Sempre um artista talentoso, empenhado e
versátil, Peter Sellers ressentiu-se durante muito tempo pelo fato de ser visto,
por público e crítica, sob a restritiva pecha de grande comediante; a despeito
do avassalador sucesso da série “A Pantera Cor-de-Rosa”.
Para ele, poucas foram as chances reais de
mostrar suas variadas capacidades interpretativas, como em “Doutor Fantástico”,
de Kubrick, onde ele interpretou cerca de cinco diferentes personagens, e pelo
qual conquistou sua primeira das duas únicas indicações ao Oscar de sua
carreira.
A segunda indicação veio pelo protagonista
dramático de “Muito Além do Jardim”, cuja produção foi um esforço esmerado de
Seller –e sua viabilização só se tornou possível graças ao seu status de astro.
Numa atuação composta de silêncios e olhares de
desamparo, Sellers é Chance, um humilde jardineiro que sofre de ligeiro retardo
mental, o quê não o impediu de servir muito bem seu patrão a vida toda. Sua rotina
consistia em cuidar do jardim de dia e assistir TV à noite, até que seu patrão
veio a falecer, obrigando Chance a encarar o mundo que existia do lado de fora
da casa onde sempre morou (em uma referência tipicamente anos 1970, com o
personagem dando os primeiros passos para fora da casa ao som de “Assim Falou
Zaratustra”, de “2001”, numa inapropriada versão discoteque).
É aí que Chance acaba sendo confundido com seu
finado patrão por um grupo de burgueses –a confusão é bastante plausível, uma
vez que o patrão chamava-se Chauncey Gardiner, e ele apresenta-se sempre como “Chance,
the gardner –jardineiro em inglês”, contudo o trocadilho se mostra intraduzível
em português.
Tomado como ricaço proeminente e culto, o
jardineiro Chance diz aos outros apenas aquilo que ele sabe (essencialmente,
jardinagem) e que ouviu na TV, mas as pessoas, aparentemente incapazes de
prestar um pouco mais de atenção (exceto por um humilde mordomo que próximo do
desfecho percebe tudo), interpretam suas afirmações aleatórias como se fossem
pensamentos absolutamente refinados e inteligentes sobre os assuntos discutidos
(embora essa jogada constante do roteiro soe, sobretudo hoje, como uma atroz
inocência da parte dos realizadores), o quê acabam elevando a reputação de
Chance a ponto dele ser cogitado, no final do filme, como candidato à presidência
dos EUA.
A cena final –não creio que isso acarrete
spoiler já que este é um filme sem maiores reviravoltas –mostra Chance
caminhado gaiatamente sobre um rio, numa quase paródia bíblica do enaltecimento
desmedido que os pouco perspicazes fizeram dele.

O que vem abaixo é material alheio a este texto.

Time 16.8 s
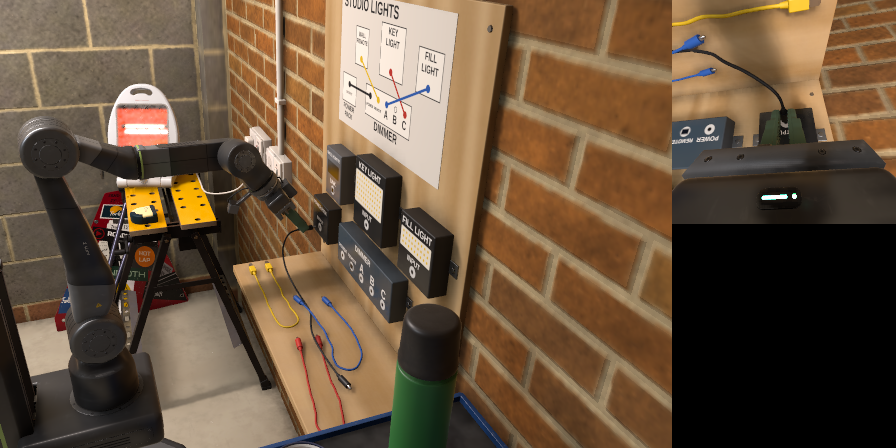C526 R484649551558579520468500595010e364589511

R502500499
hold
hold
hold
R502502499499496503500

Pode sugerir também –como alguns
estipularam –o desaparecimento de Chance em meio às águas, deixando para trás
uma legião de pobres e deslumbrados enganados.
As interpretações e deduções
para tal metáfora (inclusive a espinhosa crítica à devoção religiosa) ficam –para
fins de evitar controvérsia –à cargo exclusivo do expectador, mas à época,
ninguém do público polemizou o filme por isso, encantados que estavam com o
belo e diferenciado trabalho de um Peter Sellers, sereno e austero, longe dos
trejeitos cômicos de seu mais famoso personagem, o inspetor Clousot.